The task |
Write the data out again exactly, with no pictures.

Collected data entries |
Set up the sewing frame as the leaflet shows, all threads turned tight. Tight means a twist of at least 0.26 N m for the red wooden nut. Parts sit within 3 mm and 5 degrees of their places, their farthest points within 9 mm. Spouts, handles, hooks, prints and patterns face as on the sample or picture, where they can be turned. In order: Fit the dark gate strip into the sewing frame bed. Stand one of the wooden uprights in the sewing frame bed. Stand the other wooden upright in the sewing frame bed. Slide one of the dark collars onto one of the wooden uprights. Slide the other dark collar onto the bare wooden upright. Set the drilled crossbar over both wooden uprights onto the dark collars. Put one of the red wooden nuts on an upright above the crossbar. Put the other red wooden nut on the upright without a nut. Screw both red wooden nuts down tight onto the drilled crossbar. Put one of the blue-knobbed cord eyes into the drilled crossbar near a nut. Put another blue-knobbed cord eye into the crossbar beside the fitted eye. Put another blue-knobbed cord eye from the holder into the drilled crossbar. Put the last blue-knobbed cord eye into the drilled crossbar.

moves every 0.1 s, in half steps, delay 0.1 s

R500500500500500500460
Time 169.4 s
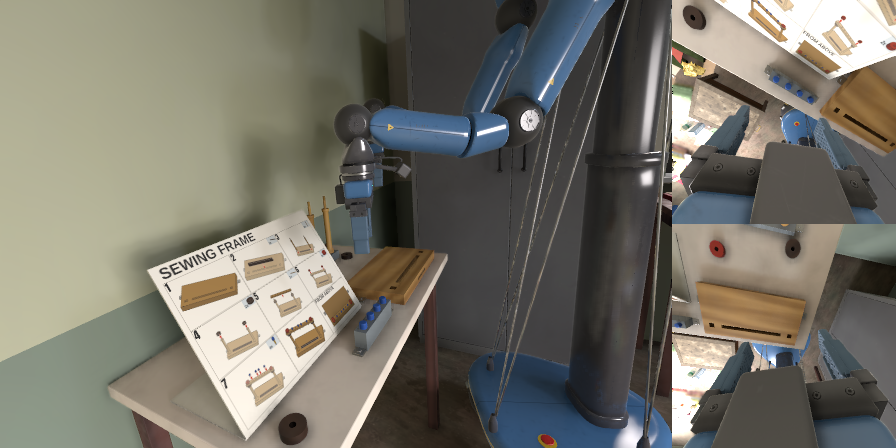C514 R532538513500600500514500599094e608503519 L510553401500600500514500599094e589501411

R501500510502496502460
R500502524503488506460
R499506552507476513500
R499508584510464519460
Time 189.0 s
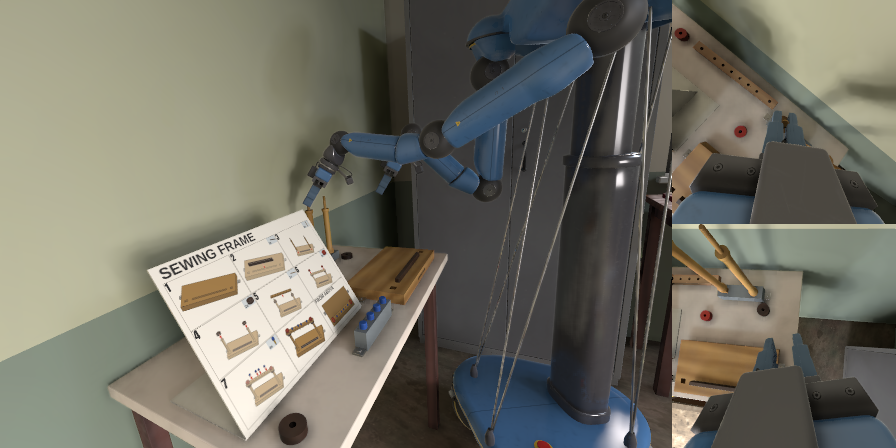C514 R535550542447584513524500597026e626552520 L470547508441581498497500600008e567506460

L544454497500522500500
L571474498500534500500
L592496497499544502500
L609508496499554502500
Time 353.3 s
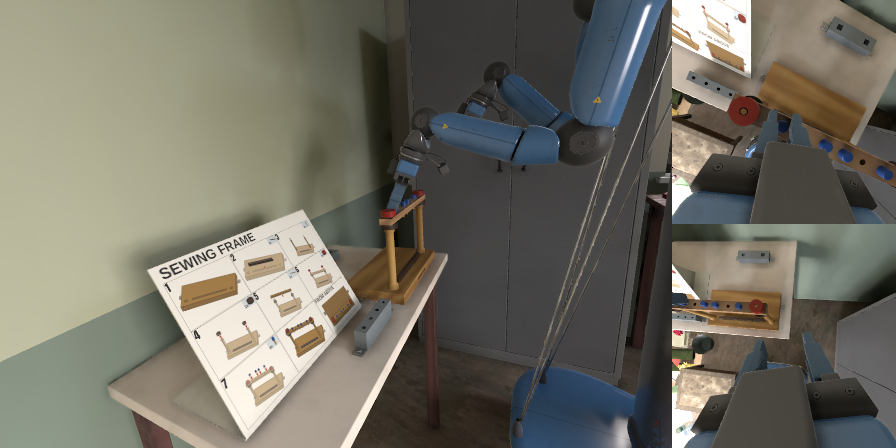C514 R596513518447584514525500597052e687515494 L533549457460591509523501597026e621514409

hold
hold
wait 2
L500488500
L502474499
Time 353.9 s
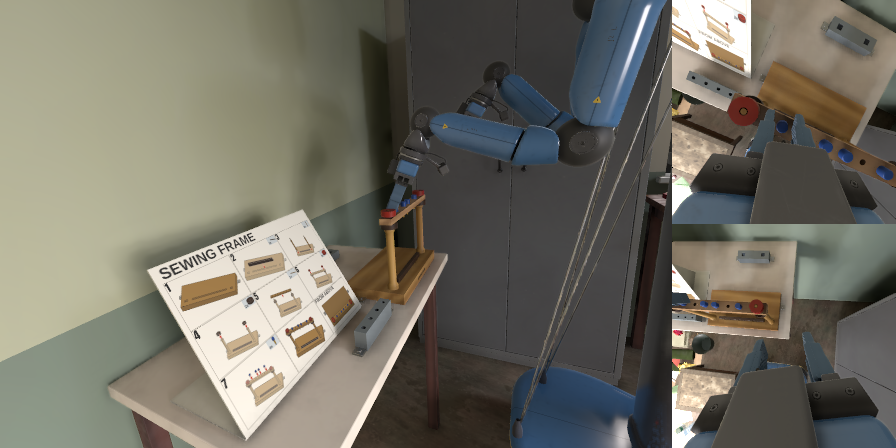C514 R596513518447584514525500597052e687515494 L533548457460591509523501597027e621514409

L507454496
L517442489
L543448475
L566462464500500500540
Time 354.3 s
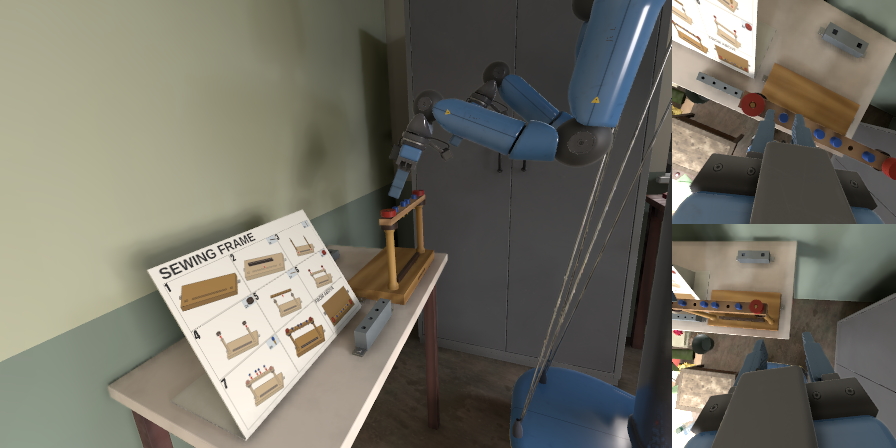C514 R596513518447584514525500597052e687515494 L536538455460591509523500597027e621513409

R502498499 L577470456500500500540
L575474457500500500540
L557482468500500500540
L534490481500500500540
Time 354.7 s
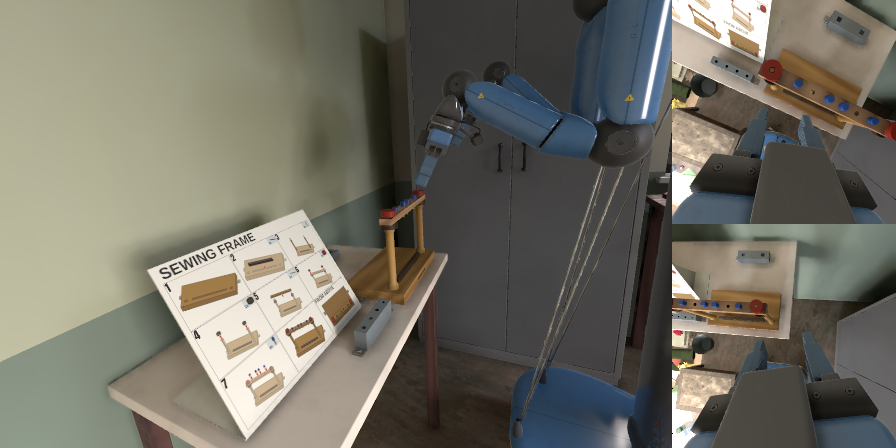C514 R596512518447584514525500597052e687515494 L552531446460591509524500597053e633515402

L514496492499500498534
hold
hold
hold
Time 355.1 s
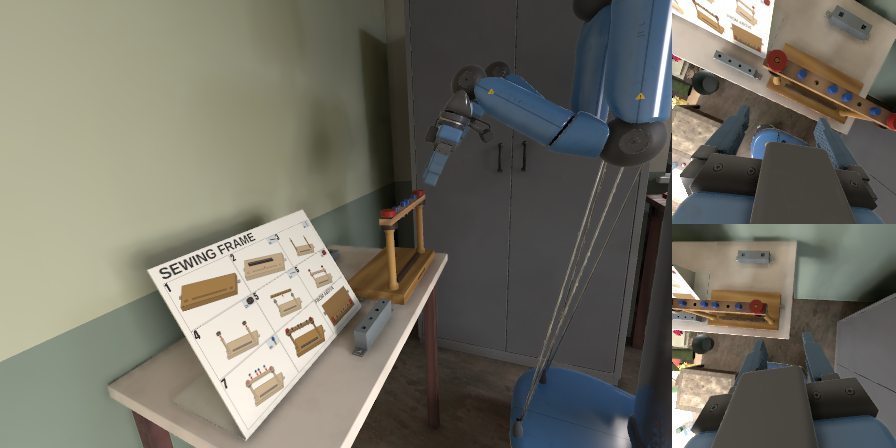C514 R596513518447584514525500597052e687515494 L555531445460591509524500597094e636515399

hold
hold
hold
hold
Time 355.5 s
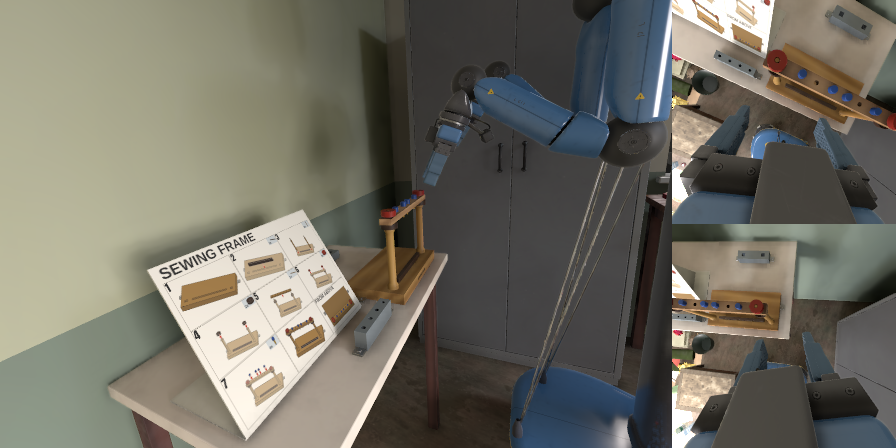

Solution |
Set up the sewing frame as the leaflet shows, all threads turned tight. Tight means a twist of at least 0.26 N m for the red wooden nut. Parts sit within 3 mm and 5 degrees of their places, their farthest points within 9 mm. Spouts, handles, hooks, prints and patterns face as on the sample or picture, where they can be turned. In order: Fit the dark gate strip into the sewing frame bed. Stand one of the wooden uprights in the sewing frame bed. Stand the other wooden upright in the sewing frame bed. Slide one of the dark collars onto one of the wooden uprights. Slide the other dark collar onto the bare wooden upright. Set the drilled crossbar over both wooden uprights onto the dark collars. Put one of the red wooden nuts on an upright above the crossbar. Put the other red wooden nut on the upright without a nut. Screw both red wooden nuts down tight onto the drilled crossbar. Put one of the blue-knobbed cord eyes into the drilled crossbar near a nut. Put another blue-knobbed cord eye into the crossbar beside the fitted eye. Put another blue-knobbed cord eye from the holder into the drilled crossbar. Put the last blue-knobbed cord eye into the drilled crossbar.

moves every 0.1 s, in half steps, delay 0.1 s

R500500500500500500460
Time 169.4 s
C514 R532538513500600500514500599094e608503519 L510553401500600500514500599094e589501411

R501500510502496502460
R500502524503488506460
R499506552507476513500
R499508584510464519460
Time 189.0 s
C514 R535550542447584513524500597026e626552520 L470547508441581498497500600008e567506460

L544454497500522500500
L571474498500534500500
L592496497499544502500
L609508496499554502500
Time 353.3 s
C514 R596513518447584514525500597052e687515494 L533549457460591509523501597026e621514409

hold
hold
wait 2
L500488500
L502474499
Time 353.9 s
C514 R596513518447584514525500597052e687515494 L533548457460591509523501597027e621514409

L507454496
L517442489
L543448475
L566462464500500500540
Time 354.3 s
C514 R596513518447584514525500597052e687515494 L536538455460591509523500597027e621513409

R502498499 L577470456500500500540
L575474457500500500540
L557482468500500500540
L534490481500500500540
Time 354.7 s
C514 R596512518447584514525500597052e687515494 L552531446460591509524500597053e633515402

L514496492499500498534
hold
hold
hold
Time 355.1 s
C514 R596513518447584514525500597052e687515494 L555531445460591509524500597094e636515399

hold
hold
hold
hold
Time 355.5 s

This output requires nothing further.